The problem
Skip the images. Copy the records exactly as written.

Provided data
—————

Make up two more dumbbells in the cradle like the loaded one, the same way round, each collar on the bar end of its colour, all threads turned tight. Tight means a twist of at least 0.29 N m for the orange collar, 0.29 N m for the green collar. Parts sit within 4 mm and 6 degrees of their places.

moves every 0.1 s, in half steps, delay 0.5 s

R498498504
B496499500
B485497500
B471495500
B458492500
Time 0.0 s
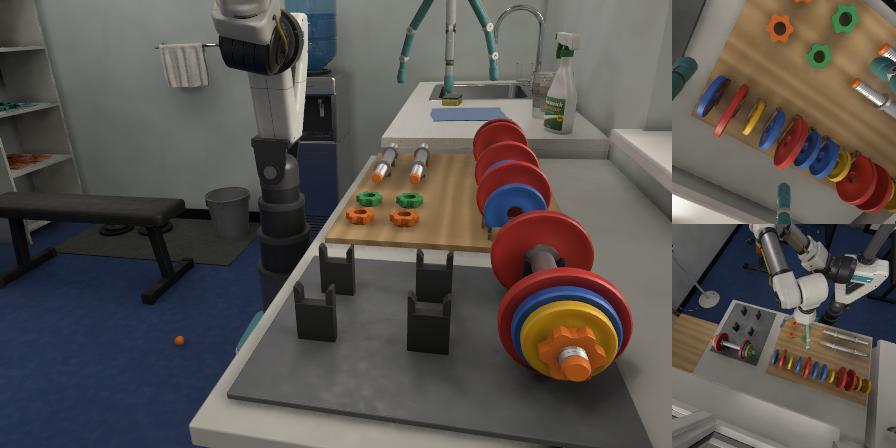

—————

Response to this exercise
Make up two more dumbbells in the cradle like the loaded one, the same way round, each collar on the bar end of its colour, all threads turned tight. Tight means a twist of at least 0.29 N m for the orange collar, 0.29 N m for the green collar. Parts sit within 4 mm and 6 degrees of their places.

moves every 0.1 s, in half steps, delay 0.5 s

R498498504
B496499500
B485497500
B471495500
B458492500
Time 0.0 s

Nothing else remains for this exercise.